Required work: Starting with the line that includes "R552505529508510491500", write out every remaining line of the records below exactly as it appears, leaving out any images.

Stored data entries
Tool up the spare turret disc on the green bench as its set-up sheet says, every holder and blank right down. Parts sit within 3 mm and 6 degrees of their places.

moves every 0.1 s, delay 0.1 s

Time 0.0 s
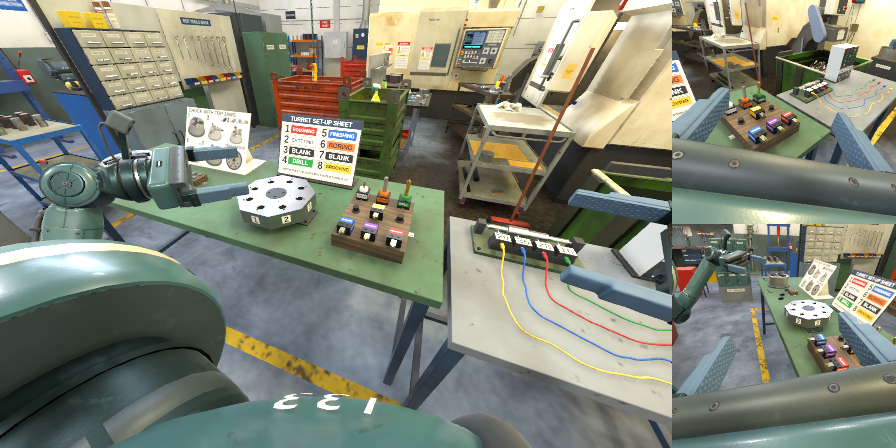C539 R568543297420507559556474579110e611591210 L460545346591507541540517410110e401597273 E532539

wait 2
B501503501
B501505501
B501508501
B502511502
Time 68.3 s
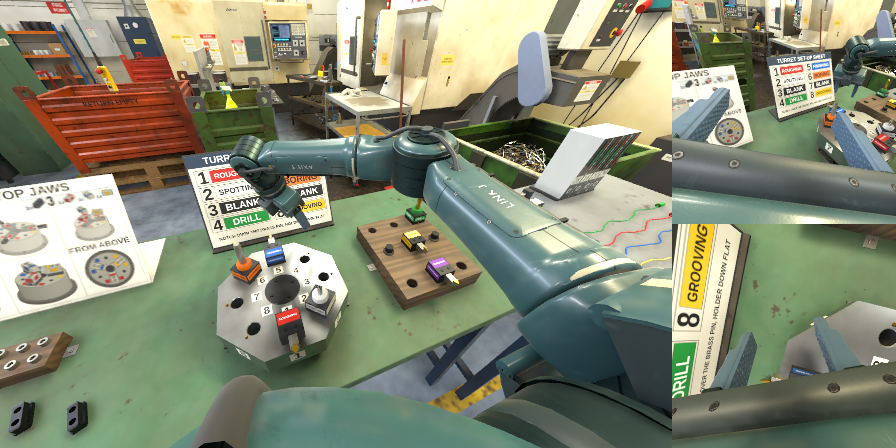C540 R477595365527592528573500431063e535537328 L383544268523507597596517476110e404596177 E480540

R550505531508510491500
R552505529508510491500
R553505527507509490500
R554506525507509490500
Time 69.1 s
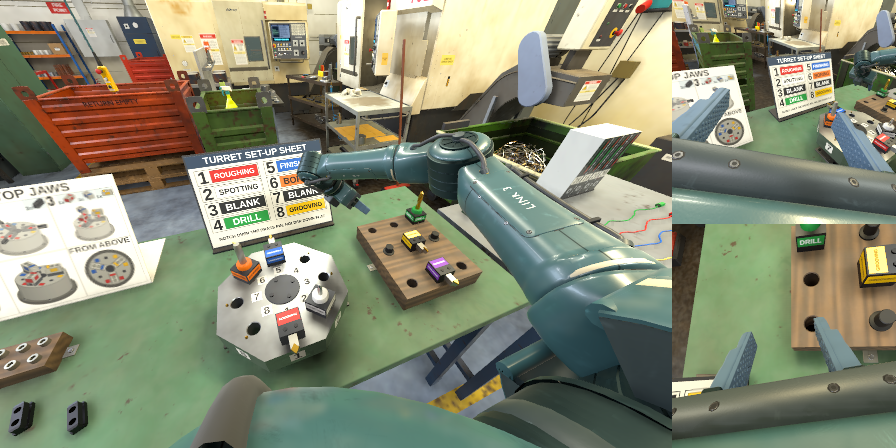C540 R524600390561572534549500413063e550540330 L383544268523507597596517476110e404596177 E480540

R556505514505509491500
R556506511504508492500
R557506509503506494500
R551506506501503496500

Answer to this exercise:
R552505529508510491500
R553505527507509490500
R554506525507509490500
Time 69.1 s
C540 R524600390561572534549500413063e550540330 L383544268523507597596517476110e404596177 E480540

R556505514505509491500
R556506511504508492500
R557506509503506494500
R551506506501503496500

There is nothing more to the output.